Treize métaux lourds. Du mercure, de l’arsenic, de l’aluminium, de l’antimoine, du cadmium, du césium, du chrome, du cobalt, de l’étain, du nickel, du plomb et du vanadium ont été retrouvés dans les cheveux, l’urine et le sang des femmes enceintes, selon une étude inédite publiée mardi par Santé Publique France (ex-Institut de veille sanitaire). Entre 91% (pour le mercure) et 100% (pour l’arsenic, le plomb et le cobalt) des plus de 4.000 futures mamans soumises à l’étude sont ainsi "sur-imprégnées" de ces métaux lourds, selon l’étude. Y a-t-il matière à s’inquiéter ? Si les doses restent faibles dans la très grande majorité des cas, les chercheurs en appellent tout de même à la prudence, notamment sur l’alimentation.
Ces métaux sont-ils dangereux pour la santé ?
Comme le rappellent les chercheurs, tous ces métaux sont "cancérogènes ou suspectés d’être des perturbateurs endocriniens". L’Anses, l’Agence nationale de sécurité sanitaire de l’alimentation, de l’environnement et du travail, ne dit pas autre chose : ces métaux sont suspectés d’avoir des répercussions sur la grossesse (prématurité, malformations congénitales) et sur le développement de l’enfant (atteintes du système reproducteur, du métabolisme, du développement psychomoteur et intellectuel etc). Toutefois, l’étude publiée mardi indique que les taux sont très faibles, dans la moyenne des pays européens. Moins de 1% des femmes qui ont participé à l’étude ont un taux de métaux lourds dans le sang qui dépasse les seuils européens, au-dessus desquels le danger est avéré.

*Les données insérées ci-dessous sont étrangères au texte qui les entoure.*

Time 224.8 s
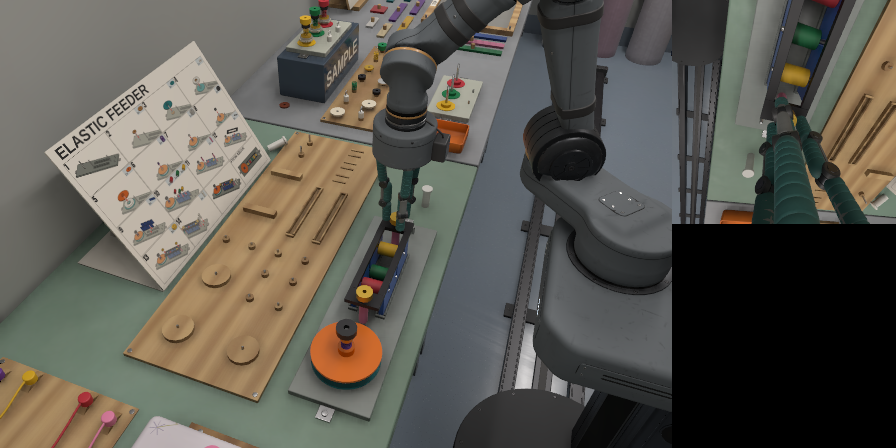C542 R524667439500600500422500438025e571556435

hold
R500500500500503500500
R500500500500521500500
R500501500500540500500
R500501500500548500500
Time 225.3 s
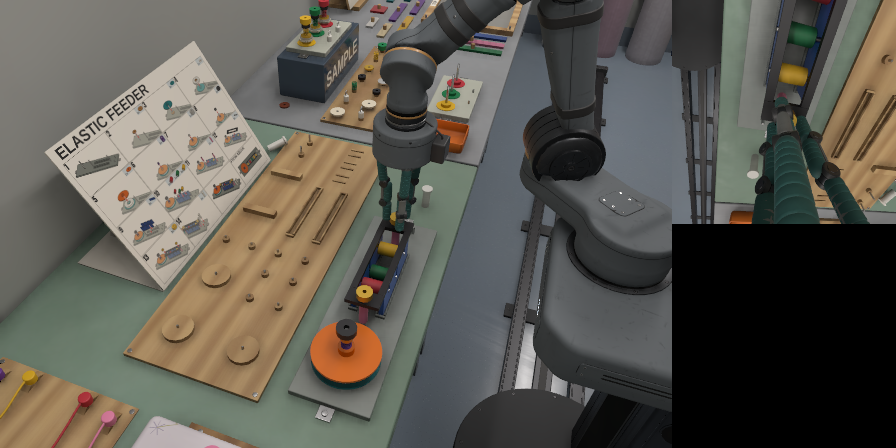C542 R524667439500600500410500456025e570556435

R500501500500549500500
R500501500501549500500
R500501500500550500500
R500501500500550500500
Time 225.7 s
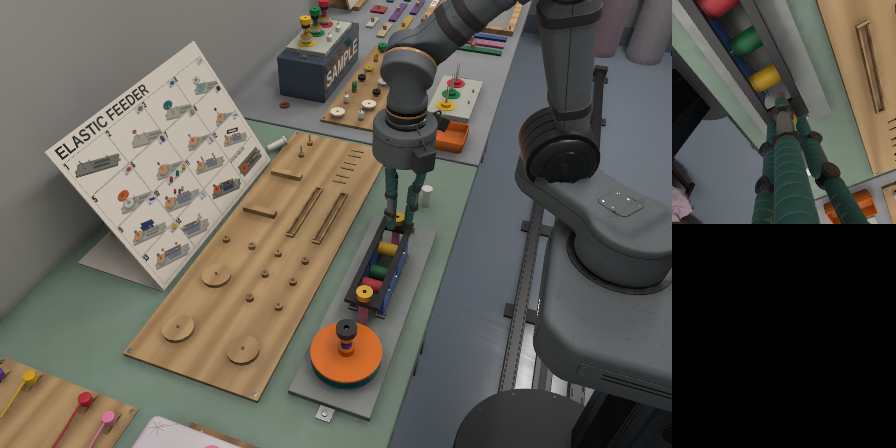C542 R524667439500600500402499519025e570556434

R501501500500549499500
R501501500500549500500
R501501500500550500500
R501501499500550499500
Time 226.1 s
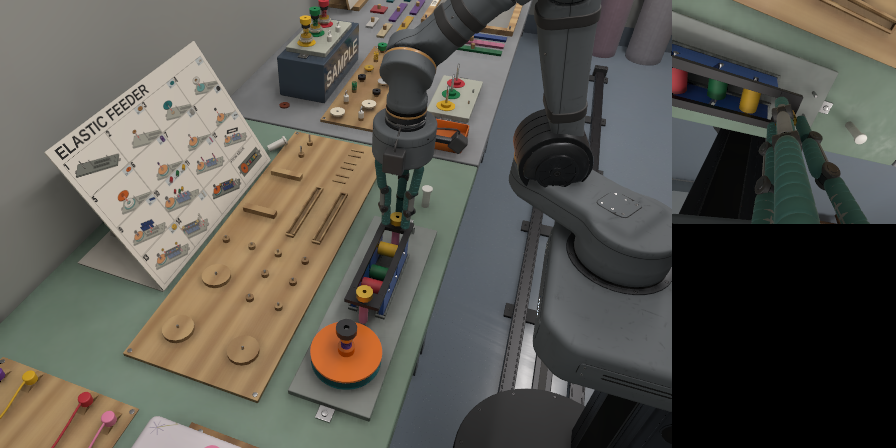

Pour autant, cela ne veut pas dire que tout risque est écarté. La littérature scientifique est en effet très incomplète, notamment sur l’effet "cocktail". En clair, si les dangers sont connus pour chacun de ces métaux pris individuellement, ils le sont beaucoup moins lorsque l’organisme est confronté à la présence de toutes ces substances en même temps. "Il est encore trop tôt pour mesurer les effets sanitaires sur les enfants", indique l’une des auteurs de l’étude de Santé Publique France, Clémence Fillol, dans Le Monde.
En outre, les taux de présence de ces métaux lourds risquent d’évoluer à l’avenir, si rien n’est fait pour changer nos modes de consommations et pour lutter contre la pollution de la mer. Car cette "surimprégnation" de métaux lourds trouverait en effet "une explication dans la consommation plus élevée de produits de la mer", explique Santé Publique France.
Faut-il donc limiter sa consommation de poisson ?
En réaction, l’Anses prépare même de nouvelles recommandations pour l’année prochaine. Aujourd’hui, il est déjà conseillé de ne pas consommer plus de deux poissons par semaine, dont un poisson gras. Car tous les poissons ne se valent pas. Requins, lamproies, marlins et sikis (une variété de requin) sont déjà fortement décommandés aux femmes enceintes et allaitantes, en raison de leur forte teneur en métaux lourds. Les poissons crus et les huitres sont aussi à proscrire pour les futures mamans, en raison du risque de listériose notamment. Espadon, raie blanche, thon et flétan sont également à consommer avec modération, et cela est valable pour chaque consommateur.
Maquereaux, dorades, anchois, sardines et hareng sont en revanche considérés comme plus sains. "Ces petits poissons bleus se nourrissent de plancton et ne vivent pas longtemps car ils sont vites mangés par les plus gros. Ils n’ont donc pas le temps d’accumuler beaucoup de polluants", indique au Parisien Corinne Cheval, diététicienne nutritionniste. Idem pour les crevettes.
Les spécialistes alertent toutefois sur le fait de ne pas bannir définitivement les produits de la mer. Riches en Omega 3, ils sont nécessaires pour le développement cérébral de l’enfant. "C’est une question très difficile. On trouve beaucoup de mercure dans les gros poissons en bout de chaîne alimentaire comme le thon et l’espadon, et en même temps, les bienfaits du poisson sont très importants", insiste dans Le Monde Barbara Demeneix (CNRS-Muséum national d’histoire naturelle), auteure de Cocktail toxique. Comment les perturbateurs endocriniens empoisonnent notre cerveau. Et de poursuivre : "Les poissons de mer contiennent du sélénium [un élément], qui est utile pour activer l’hormone thyroïdienne et neutraliser le mercure en le complexant chimiquement". En clair, les futures mamans doivent conserver une consommation limitée. Et privilégiez les petits poissons gras.